Боль в спине притупилась. Разлилась вширь, разделив широким поясом тело на верх и низ.
– Радист, у тебя папиросы или махорка?
Русанов не курил, но иногда, когда ему бывало особенно тяжело, он мог закурить, совершенно не думая о том, что при этом испытывает. И сейчас у него появилась потребность в этом, как он говорил, дрянном дыме.
– Маршанская есть.
– Дай мне на козью ножку… Ни за понюх табаку комэск погиб. Уж лучше бы в бою. Там хоть оправдание какое-то есть. И не обида, а злость на врага с живыми остается…
Над Осколом показалась группа самолетов. Русанов надел наушники и заставил радиста крутить «солдат-мотор», но, кроме шороха, атмосферных помех и потрескивания искрящих щеток генератора, уши ничего не услышали.
Посмотрел в бинокль – к аэродрому подходили «илы», но если они и разговаривали между собой по радио, то, видимо, на другой волне. Он понял: прилетели не свои «пропавшие», а очередное пополнение. Новые самолеты не отозвались теплом в его груди, не принесли на своих крыльях Русанову радости. Перед глазами, разбросавшись по земле, чадил догорающий костер оборвавшихся жизней.

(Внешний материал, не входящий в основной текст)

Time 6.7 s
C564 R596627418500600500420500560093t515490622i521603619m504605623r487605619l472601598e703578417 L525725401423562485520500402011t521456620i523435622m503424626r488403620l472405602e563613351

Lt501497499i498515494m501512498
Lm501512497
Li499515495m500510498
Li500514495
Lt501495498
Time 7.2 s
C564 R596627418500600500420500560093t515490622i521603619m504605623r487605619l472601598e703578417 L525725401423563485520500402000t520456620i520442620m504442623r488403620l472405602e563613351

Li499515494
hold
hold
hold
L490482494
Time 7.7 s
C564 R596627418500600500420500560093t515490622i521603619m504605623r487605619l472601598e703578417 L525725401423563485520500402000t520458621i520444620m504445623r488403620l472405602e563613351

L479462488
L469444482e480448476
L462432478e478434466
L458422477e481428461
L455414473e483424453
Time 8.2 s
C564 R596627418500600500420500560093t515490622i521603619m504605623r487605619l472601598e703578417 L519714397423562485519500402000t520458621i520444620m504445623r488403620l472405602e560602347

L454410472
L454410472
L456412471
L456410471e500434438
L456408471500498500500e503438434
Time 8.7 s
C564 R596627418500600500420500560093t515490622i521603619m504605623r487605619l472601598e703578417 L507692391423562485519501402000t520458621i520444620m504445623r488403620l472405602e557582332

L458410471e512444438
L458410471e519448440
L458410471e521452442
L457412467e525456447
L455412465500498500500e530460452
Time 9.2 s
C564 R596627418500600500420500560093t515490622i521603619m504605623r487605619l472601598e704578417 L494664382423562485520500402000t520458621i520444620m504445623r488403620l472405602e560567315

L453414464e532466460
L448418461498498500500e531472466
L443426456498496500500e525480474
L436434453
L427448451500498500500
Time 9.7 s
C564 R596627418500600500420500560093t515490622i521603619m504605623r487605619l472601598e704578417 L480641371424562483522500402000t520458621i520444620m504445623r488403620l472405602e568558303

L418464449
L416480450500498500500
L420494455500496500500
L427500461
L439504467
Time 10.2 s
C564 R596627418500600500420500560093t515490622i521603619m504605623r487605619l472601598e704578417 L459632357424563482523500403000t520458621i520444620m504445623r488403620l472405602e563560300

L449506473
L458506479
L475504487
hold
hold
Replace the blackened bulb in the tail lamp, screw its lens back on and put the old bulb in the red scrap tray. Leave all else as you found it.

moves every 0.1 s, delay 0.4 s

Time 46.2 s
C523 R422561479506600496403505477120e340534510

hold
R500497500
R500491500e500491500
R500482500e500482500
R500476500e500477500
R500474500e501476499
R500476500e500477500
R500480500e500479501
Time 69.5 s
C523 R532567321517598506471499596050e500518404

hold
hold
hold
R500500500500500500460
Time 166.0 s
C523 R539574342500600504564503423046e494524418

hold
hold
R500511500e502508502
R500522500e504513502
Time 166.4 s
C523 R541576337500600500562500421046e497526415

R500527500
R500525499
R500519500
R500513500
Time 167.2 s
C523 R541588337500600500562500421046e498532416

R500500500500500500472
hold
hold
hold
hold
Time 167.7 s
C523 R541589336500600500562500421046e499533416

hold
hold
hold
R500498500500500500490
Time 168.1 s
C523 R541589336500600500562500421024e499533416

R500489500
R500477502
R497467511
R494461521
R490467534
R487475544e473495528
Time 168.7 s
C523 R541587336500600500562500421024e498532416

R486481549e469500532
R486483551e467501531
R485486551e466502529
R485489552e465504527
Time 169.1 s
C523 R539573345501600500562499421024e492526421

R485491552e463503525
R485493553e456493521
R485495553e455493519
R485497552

«Где же двенадцать своих? Сколько нас за эти годы улетело с полковых аэродромов по маршруту только в одну сторону! Сколько сегодня на «Дуге» вместе с Масловым погибших, раненых и пропавших!»
Самолеты, поблескивая своей новизной, садились. Их широкие крылья будоражили застоявшийся воздух, и его стал обдувать ветерок с запахами свежей краски, горячего масла, едкой гари – запахами жизни и только что случившейся смерти.
Перед заходом солнца Осипов добрался к себе, но не ощутил восторга от встречи с домом. Наверное, не испытывали настоящего удовлетворения и остальные летчики.
Еще в воздухе, увидев дым и толпившихся около обломков самолета людей, он понял, что произошло несчастье…
Не верилось, что нет больше Маслова и «вредного» инженера. Несчастье с Ильей потрясло Осипова. Его разум не хотел мириться с совершившейся несправедливостью. С гибелью не на войне. К трагедии над аэродромом прибавились еще и мысли о судьбе Мельника, так как никто не знал, чей самолет был сбит у них на глазах. И когда Челышев отчитывал его за «позднее» возвращение, Матвей мыслями был очень далек от восприятия довольно оскорбительных слов. Попало за потерю ориентировки и за то, что в полку так и не получили сообщения о месте их посадки. Где-то застрял звонок на одном из многих промежуточных коммутаторов или передающих звеньев. Исчезновение без вести Мельника и двух групп самолетов, катастрофа Маслова настолько, видимо, потрясли майора Челышева, что за ними начисто исчезли и выигранный Осиповым воздушный бой, и спасение четырех молодых экипажей.